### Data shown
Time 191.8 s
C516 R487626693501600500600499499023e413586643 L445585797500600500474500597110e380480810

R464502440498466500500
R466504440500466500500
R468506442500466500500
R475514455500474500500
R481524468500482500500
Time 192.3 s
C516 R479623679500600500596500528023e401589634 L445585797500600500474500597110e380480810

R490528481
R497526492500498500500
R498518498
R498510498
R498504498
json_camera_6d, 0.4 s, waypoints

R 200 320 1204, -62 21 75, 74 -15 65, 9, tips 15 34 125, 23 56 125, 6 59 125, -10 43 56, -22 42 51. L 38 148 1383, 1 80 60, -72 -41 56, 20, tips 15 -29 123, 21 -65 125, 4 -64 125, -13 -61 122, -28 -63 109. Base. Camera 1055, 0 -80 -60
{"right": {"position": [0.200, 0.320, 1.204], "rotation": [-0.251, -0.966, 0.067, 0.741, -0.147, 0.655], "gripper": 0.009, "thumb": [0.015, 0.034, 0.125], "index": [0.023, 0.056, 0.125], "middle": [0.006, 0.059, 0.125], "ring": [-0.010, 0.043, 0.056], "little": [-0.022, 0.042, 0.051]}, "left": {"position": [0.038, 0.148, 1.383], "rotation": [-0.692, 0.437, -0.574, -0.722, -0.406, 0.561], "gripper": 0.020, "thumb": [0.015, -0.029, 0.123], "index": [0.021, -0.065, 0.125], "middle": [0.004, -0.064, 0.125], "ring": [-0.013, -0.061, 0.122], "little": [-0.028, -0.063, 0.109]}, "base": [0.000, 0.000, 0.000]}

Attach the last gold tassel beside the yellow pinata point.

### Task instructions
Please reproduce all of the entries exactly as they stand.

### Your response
Time 191.8 s
C516 R487626693501600500600499499023e413586643 L445585797500600500474500597110e380480810

R464502440498466500500
R466504440500466500500
R468506442500466500500
R475514455500474500500
R481524468500482500500
Time 192.3 s
C516 R479623679500600500596500528023e401589634 L445585797500600500474500597110e380480810

R490528481
R497526492500498500500
R498518498
R498510498
R498504498
json_camera_6d, 0.4 s, waypoints

R 200 320 1204, -62 21 75, 74 -15 65, 9, tips 15 34 125, 23 56 125, 6 59 125, -10 43 56, -22 42 51. L 38 148 1383, 1 80 60, -72 -41 56, 20, tips 15 -29 123, 21 -65 125, 4 -64 125, -13 -61 122, -28 -63 109. Base. Camera 1055, 0 -80 -60
{"right": {"position": [0.200, 0.320, 1.204], "rotation": [-0.251, -0.966, 0.067, 0.741, -0.147, 0.655], "gripper": 0.009, "thumb": [0.015, 0.034, 0.125], "index": [0.023, 0.056, 0.125], "middle": [0.006, 0.059, 0.125], "ring": [-0.010, 0.043, 0.056], "little": [-0.022, 0.042, 0.051]}, "left": {"position": [0.038, 0.148, 1.383], "rotation": [-0.692, 0.437, -0.574, -0.722, -0.406, 0.561], "gripper": 0.020, "thumb": [0.015, -0.029, 0.123], "index": [0.021, -0.065, 0.125], "middle": [0.004, -0.064, 0.125], "ring": [-0.013, -0.061, 0.122], "little": [-0.028, -0.063, 0.109]}, "base": [0.000, 0.000, 0.000]}

Attach the last gold tassel beside the yellow pinata point.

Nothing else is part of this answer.